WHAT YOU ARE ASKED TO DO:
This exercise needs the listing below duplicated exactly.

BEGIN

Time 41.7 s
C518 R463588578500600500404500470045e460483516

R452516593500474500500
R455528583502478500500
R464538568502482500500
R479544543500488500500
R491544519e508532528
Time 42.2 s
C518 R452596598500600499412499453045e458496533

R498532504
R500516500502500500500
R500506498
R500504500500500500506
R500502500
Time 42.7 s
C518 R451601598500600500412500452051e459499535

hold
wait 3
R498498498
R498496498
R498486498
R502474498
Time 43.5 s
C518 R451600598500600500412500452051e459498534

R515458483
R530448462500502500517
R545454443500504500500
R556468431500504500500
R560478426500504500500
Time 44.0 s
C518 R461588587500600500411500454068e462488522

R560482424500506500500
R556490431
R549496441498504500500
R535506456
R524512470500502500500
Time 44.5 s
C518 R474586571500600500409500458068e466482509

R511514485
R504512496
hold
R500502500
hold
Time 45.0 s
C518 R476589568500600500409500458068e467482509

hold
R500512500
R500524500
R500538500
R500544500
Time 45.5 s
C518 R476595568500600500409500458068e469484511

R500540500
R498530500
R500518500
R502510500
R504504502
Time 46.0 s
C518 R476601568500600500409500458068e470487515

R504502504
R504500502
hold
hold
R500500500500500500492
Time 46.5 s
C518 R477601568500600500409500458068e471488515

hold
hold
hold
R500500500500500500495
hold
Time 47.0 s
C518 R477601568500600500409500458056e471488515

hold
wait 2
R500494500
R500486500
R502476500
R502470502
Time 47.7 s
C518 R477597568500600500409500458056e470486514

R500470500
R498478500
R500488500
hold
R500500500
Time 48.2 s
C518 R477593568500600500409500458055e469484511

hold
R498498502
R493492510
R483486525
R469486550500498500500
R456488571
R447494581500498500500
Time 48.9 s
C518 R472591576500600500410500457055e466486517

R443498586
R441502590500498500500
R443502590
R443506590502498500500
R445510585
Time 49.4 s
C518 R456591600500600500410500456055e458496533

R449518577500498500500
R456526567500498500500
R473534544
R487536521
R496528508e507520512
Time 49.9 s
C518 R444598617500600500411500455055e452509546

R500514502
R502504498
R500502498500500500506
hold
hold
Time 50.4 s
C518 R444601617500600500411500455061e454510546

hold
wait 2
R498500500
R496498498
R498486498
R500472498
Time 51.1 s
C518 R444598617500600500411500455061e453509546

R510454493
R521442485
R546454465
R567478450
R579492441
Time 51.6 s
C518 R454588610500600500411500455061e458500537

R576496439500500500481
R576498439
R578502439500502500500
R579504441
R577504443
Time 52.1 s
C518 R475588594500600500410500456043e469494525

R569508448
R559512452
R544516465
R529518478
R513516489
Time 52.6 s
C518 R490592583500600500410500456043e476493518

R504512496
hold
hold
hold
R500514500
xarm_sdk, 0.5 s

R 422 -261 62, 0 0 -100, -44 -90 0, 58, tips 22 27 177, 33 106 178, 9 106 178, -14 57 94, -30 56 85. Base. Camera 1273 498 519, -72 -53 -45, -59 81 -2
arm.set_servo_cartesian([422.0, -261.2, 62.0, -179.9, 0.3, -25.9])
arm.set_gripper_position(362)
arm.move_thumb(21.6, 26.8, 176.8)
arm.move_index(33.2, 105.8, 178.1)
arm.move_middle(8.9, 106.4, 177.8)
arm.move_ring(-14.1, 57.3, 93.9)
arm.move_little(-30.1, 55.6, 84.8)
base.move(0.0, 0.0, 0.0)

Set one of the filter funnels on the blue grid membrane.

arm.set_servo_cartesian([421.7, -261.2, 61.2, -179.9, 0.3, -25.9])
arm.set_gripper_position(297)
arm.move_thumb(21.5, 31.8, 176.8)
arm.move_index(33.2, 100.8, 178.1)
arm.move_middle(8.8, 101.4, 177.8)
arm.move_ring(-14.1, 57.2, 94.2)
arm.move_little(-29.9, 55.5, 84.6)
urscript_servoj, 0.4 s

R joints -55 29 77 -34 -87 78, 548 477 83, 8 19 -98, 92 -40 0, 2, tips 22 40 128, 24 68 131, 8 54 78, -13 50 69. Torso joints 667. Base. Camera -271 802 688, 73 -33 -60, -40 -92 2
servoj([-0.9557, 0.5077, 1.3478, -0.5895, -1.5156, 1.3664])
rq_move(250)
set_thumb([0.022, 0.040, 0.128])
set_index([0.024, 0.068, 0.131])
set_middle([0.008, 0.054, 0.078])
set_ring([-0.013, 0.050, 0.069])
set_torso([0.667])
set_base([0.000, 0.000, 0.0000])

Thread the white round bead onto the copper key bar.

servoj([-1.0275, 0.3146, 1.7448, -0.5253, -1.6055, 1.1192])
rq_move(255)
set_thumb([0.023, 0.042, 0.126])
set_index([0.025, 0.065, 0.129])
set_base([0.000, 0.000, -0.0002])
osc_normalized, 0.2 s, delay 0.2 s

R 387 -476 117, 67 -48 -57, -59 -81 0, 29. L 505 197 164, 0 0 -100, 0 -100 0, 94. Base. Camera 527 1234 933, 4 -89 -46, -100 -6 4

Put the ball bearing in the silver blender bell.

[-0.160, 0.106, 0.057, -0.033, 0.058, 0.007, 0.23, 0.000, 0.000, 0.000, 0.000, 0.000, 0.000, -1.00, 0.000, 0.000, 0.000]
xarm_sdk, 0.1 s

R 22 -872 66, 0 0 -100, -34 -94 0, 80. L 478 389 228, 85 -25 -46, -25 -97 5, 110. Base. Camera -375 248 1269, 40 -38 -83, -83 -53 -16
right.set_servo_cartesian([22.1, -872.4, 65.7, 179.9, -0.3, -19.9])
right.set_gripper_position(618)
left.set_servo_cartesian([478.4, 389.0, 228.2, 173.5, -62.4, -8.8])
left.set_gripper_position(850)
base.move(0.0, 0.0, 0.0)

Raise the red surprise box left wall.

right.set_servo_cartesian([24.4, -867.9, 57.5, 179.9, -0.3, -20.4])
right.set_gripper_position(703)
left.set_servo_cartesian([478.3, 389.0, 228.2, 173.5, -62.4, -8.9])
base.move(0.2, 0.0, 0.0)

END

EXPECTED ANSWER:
Time 41.7 s
C518 R463588578500600500404500470045e460483516

R452516593500474500500
R455528583502478500500
R464538568502482500500
R479544543500488500500
R491544519e508532528
Time 42.2 s
C518 R452596598500600499412499453045e458496533

R498532504
R500516500502500500500
R500506498
R500504500500500500506
R500502500
Time 42.7 s
C518 R451601598500600500412500452051e459499535

hold
wait 3
R498498498
R498496498
R498486498
R502474498
Time 43.5 s
C518 R451600598500600500412500452051e459498534

R515458483
R530448462500502500517
R545454443500504500500
R556468431500504500500
R560478426500504500500
Time 44.0 s
C518 R461588587500600500411500454068e462488522

R560482424500506500500
R556490431
R549496441498504500500
R535506456
R524512470500502500500
Time 44.5 s
C518 R474586571500600500409500458068e466482509

R511514485
R504512496
hold
R500502500
hold
Time 45.0 s
C518 R476589568500600500409500458068e467482509

hold
R500512500
R500524500
R500538500
R500544500
Time 45.5 s
C518 R476595568500600500409500458068e469484511

R500540500
R498530500
R500518500
R502510500
R504504502
Time 46.0 s
C518 R476601568500600500409500458068e470487515

R504502504
R504500502
hold
hold
R500500500500500500492
Time 46.5 s
C518 R477601568500600500409500458068e471488515

hold
hold
hold
R500500500500500500495
hold
Time 47.0 s
C518 R477601568500600500409500458056e471488515

hold
wait 2
R500494500
R500486500
R502476500
R502470502
Time 47.7 s
C518 R477597568500600500409500458056e470486514

R500470500
R498478500
R500488500
hold
R500500500
Time 48.2 s
C518 R477593568500600500409500458055e469484511

hold
R498498502
R493492510
R483486525
R469486550500498500500
R456488571
R447494581500498500500
Time 48.9 s
C518 R472591576500600500410500457055e466486517

R443498586
R441502590500498500500
R443502590
R443506590502498500500
R445510585
Time 49.4 s
C518 R456591600500600500410500456055e458496533

R449518577500498500500
R456526567500498500500
R473534544
R487536521
R496528508e507520512
Time 49.9 s
C518 R444598617500600500411500455055e452509546

R500514502
R502504498
R500502498500500500506
hold
hold
Time 50.4 s
C518 R444601617500600500411500455061e454510546

hold
wait 2
R498500500
R496498498
R498486498
R500472498
Time 51.1 s
C518 R444598617500600500411500455061e453509546

R510454493
R521442485
R546454465
R567478450
R579492441
Time 51.6 s
C518 R454588610500600500411500455061e458500537

R576496439500500500481
R576498439
R578502439500502500500
R579504441
R577504443
Time 52.1 s
C518 R475588594500600500410500456043e469494525

R569508448
R559512452
R544516465
R529518478
R513516489
Time 52.6 s
C518 R490592583500600500410500456043e476493518

R504512496
hold
hold
hold
R500514500
xarm_sdk, 0.5 s

R 422 -261 62, 0 0 -100, -44 -90 0, 58, tips 22 27 177, 33 106 178, 9 106 178, -14 57 94, -30 56 85. Base. Camera 1273 498 519, -72 -53 -45, -59 81 -2
arm.set_servo_cartesian([422.0, -261.2, 62.0, -179.9, 0.3, -25.9])
arm.set_gripper_position(362)
arm.move_thumb(21.6, 26.8, 176.8)
arm.move_index(33.2, 105.8, 178.1)
arm.move_middle(8.9, 106.4, 177.8)
arm.move_ring(-14.1, 57.3, 93.9)
arm.move_little(-30.1, 55.6, 84.8)
base.move(0.0, 0.0, 0.0)

Set one of the filter funnels on the blue grid membrane.

arm.set_servo_cartesian([421.7, -261.2, 61.2, -179.9, 0.3, -25.9])
arm.set_gripper_position(297)
arm.move_thumb(21.5, 31.8, 176.8)
arm.move_index(33.2, 100.8, 178.1)
arm.move_middle(8.8, 101.4, 177.8)
arm.move_ring(-14.1, 57.2, 94.2)
arm.move_little(-29.9, 55.5, 84.6)
urscript_servoj, 0.4 s

R joints -55 29 77 -34 -87 78, 548 477 83, 8 19 -98, 92 -40 0, 2, tips 22 40 128, 24 68 131, 8 54 78, -13 50 69. Torso joints 667. Base. Camera -271 802 688, 73 -33 -60, -40 -92 2
servoj([-0.9557, 0.5077, 1.3478, -0.5895, -1.5156, 1.3664])
rq_move(250)
set_thumb([0.022, 0.040, 0.128])
set_index([0.024, 0.068, 0.131])
set_middle([0.008, 0.054, 0.078])
set_ring([-0.013, 0.050, 0.069])
set_torso([0.667])
set_base([0.000, 0.000, 0.0000])

Thread the white round bead onto the copper key bar.

servoj([-1.0275, 0.3146, 1.7448, -0.5253, -1.6055, 1.1192])
rq_move(255)
set_thumb([0.023, 0.042, 0.126])
set_index([0.025, 0.065, 0.129])
set_base([0.000, 0.000, -0.0002])
osc_normalized, 0.2 s, delay 0.2 s

R 387 -476 117, 67 -48 -57, -59 -81 0, 29. L 505 197 164, 0 0 -100, 0 -100 0, 94. Base. Camera 527 1234 933, 4 -89 -46, -100 -6 4

Put the ball bearing in the silver blender bell.

[-0.160, 0.106, 0.057, -0.033, 0.058, 0.007, 0.23, 0.000, 0.000, 0.000, 0.000, 0.000, 0.000, -1.00, 0.000, 0.000, 0.000]
xarm_sdk, 0.1 s

R 22 -872 66, 0 0 -100, -34 -94 0, 80. L 478 389 228, 85 -25 -46, -25 -97 5, 110. Base. Camera -375 248 1269, 40 -38 -83, -83 -53 -16
right.set_servo_cartesian([22.1, -872.4, 65.7, 179.9, -0.3, -19.9])
right.set_gripper_position(618)
left.set_servo_cartesian([478.4, 389.0, 228.2, 173.5, -62.4, -8.8])
left.set_gripper_position(850)
base.move(0.0, 0.0, 0.0)

Raise the red surprise box left wall.

right.set_servo_cartesian([24.4, -867.9, 57.5, 179.9, -0.3, -20.4])
right.set_gripper_position(703)
left.set_servo_cartesian([478.3, 389.0, 228.2, 173.5, -62.4, -8.9])
base.move(0.2, 0.0, 0.0)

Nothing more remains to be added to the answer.